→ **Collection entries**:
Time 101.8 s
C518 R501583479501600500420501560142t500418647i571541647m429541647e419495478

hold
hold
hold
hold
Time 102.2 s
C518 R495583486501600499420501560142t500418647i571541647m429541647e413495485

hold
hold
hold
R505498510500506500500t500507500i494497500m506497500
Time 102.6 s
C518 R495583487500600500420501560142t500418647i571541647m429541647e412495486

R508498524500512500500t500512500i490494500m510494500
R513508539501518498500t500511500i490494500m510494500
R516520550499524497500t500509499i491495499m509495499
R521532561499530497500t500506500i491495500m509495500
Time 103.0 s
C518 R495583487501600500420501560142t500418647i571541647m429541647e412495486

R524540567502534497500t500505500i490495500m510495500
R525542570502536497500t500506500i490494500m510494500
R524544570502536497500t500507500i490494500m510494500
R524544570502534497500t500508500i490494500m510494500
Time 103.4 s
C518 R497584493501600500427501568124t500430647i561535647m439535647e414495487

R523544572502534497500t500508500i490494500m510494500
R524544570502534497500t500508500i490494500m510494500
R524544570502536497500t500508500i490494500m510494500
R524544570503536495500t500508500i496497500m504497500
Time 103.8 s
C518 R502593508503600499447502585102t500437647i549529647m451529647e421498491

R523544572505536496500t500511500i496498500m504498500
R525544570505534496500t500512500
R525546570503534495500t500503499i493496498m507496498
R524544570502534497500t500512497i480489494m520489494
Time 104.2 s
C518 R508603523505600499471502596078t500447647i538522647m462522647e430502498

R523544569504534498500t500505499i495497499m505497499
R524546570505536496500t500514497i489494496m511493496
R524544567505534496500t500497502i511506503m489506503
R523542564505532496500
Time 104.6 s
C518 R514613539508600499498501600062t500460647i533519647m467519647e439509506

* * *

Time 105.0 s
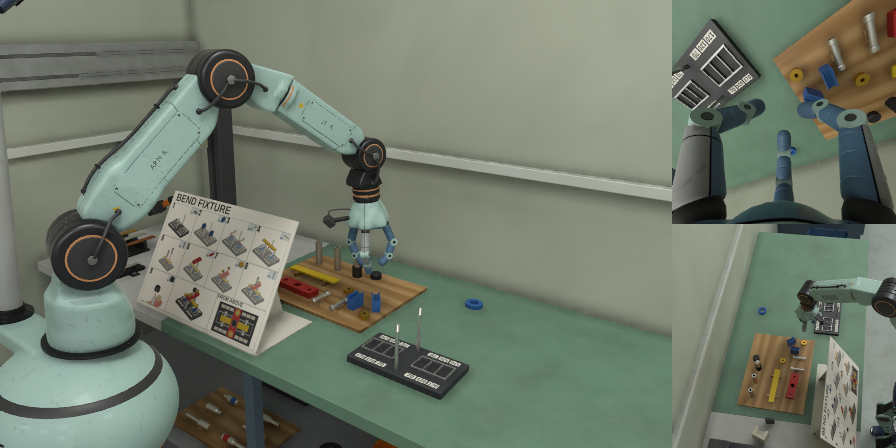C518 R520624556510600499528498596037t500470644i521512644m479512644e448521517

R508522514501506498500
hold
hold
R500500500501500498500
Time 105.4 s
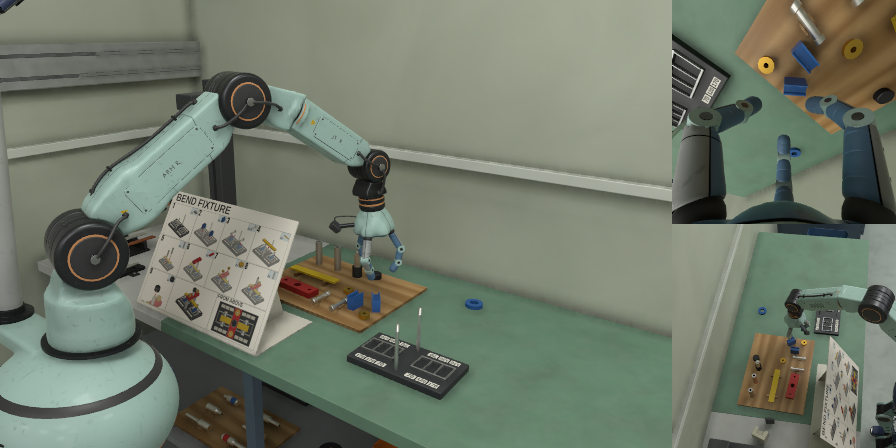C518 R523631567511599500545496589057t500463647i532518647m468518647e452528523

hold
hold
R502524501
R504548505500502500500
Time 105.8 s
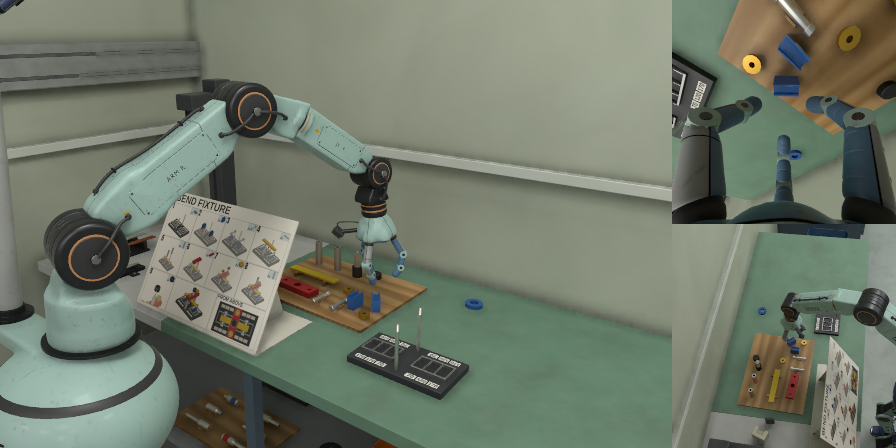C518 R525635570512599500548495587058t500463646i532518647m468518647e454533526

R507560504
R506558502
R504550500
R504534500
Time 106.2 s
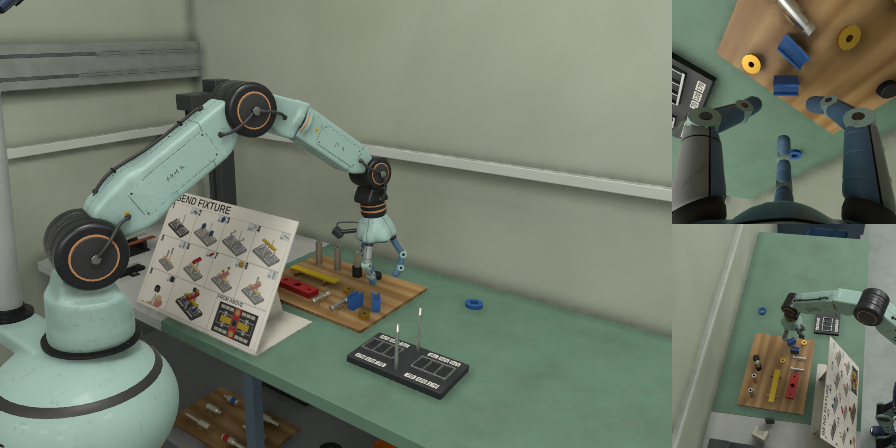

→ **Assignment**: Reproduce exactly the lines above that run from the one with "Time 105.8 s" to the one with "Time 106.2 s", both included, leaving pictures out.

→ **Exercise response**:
Time 105.8 s
C518 R525635570512599500548495587058t500463646i532518647m468518647e454533526

R507560504
R506558502
R504550500
R504534500
Time 106.2 s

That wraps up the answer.